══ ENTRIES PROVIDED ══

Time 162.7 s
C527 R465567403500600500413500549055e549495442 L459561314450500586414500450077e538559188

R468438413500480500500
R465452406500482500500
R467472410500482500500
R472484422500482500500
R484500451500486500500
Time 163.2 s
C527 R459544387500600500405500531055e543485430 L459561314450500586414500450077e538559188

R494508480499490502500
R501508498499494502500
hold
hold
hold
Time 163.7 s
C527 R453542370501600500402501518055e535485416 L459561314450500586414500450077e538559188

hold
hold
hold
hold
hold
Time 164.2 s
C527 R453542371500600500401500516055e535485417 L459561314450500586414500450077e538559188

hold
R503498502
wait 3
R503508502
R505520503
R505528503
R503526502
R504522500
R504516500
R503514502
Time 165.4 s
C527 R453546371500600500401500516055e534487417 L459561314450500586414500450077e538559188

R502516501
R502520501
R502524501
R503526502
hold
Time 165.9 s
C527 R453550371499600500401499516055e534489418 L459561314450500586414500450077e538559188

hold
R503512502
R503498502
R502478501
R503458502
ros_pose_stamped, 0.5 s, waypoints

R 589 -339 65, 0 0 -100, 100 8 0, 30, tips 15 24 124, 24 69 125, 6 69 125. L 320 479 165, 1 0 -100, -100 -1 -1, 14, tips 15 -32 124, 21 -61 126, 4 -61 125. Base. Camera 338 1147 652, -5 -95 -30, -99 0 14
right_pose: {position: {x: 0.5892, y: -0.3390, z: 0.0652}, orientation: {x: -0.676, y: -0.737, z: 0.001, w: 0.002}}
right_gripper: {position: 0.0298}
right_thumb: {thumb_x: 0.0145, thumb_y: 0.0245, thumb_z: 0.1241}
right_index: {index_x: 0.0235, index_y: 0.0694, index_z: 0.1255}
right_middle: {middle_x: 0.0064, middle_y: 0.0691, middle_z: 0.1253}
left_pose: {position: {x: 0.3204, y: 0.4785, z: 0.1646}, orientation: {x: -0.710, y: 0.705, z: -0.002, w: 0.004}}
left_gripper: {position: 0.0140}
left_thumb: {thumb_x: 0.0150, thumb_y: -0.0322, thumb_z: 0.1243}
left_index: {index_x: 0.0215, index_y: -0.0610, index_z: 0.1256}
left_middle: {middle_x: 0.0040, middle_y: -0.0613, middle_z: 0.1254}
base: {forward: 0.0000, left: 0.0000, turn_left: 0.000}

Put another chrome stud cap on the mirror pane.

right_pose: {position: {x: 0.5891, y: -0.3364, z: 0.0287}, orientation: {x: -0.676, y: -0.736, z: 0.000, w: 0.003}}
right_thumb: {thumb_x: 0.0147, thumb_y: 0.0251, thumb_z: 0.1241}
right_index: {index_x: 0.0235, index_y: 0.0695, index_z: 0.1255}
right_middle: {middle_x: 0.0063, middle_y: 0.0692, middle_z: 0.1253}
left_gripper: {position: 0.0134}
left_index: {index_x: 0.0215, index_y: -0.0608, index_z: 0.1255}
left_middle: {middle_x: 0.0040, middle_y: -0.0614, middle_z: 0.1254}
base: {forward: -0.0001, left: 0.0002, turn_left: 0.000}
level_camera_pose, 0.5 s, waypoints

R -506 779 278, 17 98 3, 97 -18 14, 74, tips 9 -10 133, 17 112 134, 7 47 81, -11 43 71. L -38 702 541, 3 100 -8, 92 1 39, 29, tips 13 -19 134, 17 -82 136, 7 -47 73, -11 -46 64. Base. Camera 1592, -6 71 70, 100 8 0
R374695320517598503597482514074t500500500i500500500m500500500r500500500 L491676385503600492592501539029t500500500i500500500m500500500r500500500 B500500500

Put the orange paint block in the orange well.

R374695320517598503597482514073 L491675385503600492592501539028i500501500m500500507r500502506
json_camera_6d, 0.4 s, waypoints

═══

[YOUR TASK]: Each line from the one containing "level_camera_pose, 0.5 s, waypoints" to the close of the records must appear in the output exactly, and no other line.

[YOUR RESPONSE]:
level_camera_pose, 0.5 s, waypoints

R -506 779 278, 17 98 3, 97 -18 14, 74, tips 9 -10 133, 17 112 134, 7 47 81, -11 43 71. L -38 702 541, 3 100 -8, 92 1 39, 29, tips 13 -19 134, 17 -82 136, 7 -47 73, -11 -46 64. Base. Camera 1592, -6 71 70, 100 8 0
R374695320517598503597482514074t500500500i500500500m500500500r500500500 L491676385503600492592501539029t500500500i500500500m500500500r500500500 B500500500

Put the orange paint block in the orange well.

R374695320517598503597482514073 L491675385503600492592501539028i500501500m500500507r500502506
json_camera_6d, 0.4 s, waypoints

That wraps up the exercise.